A mudança de postura por parte do Irã foi percebida pelos inspetores da AIEA na semana passada, após meses durante os quais o país acelerou o processo de instalação de centrífugas responsáveis por refinar o urânio.
Potências ocidentais acusam o país islâmico de, secretamente, tentar obter armas nucleares.
O Irã considerou ilegais as duas séries de sanções limitadas que foram adotadas pelo Conselho de Segurança da Organização das Nações Unidas (ONU) a partir de dezembro. Os iranianos afirmam que seu programa visa apenas à geração de energia elétrica e prometem continuar avançando nele.
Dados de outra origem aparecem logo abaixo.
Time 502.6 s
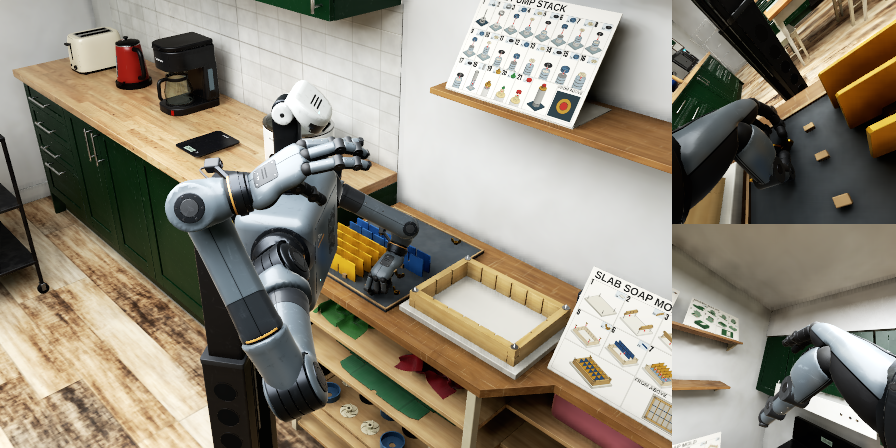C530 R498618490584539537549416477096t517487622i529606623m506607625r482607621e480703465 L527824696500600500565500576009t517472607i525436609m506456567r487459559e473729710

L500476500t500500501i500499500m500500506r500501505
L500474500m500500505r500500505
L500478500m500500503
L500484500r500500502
Segundo ElBaradei, os inspetores da agência que acabaram de visitar a usina de enriquecimento de Natanz descobriram que o país vinha diminuindo o ritmo das atividades realizadas ali.
- Estivemos lá na semana passada e detectamos uma diminuição no processo de montagem das novas cascatas (de centrifugas) - disse o chefe da AIEA referindo-se às redes formadas por essas máquinas. ElBaradei afirmou ainda que houve uma queda acentuada no ritmo dos trabalhos.
No mês passado, ElBaradei pediu ao Irã que suspendesse a instalação de novas centrífugas a fim de que fossem 'paralisados' os esforços feitos para impor novas sanções ao país.
Potências ocidentais exigem que o país islâmico abandone por completo seu programa de enriquecimento de urânio.
Na semana passada, o Irã rechaçou a sugestão de ElBaradei. Mas as informações divulgadas na segunda-feira indicavam que o país havia mudado de postura. Não se sabe porém se a diminuição no ritmo deve-se a uma decisão política ou a dificuldades técnicas.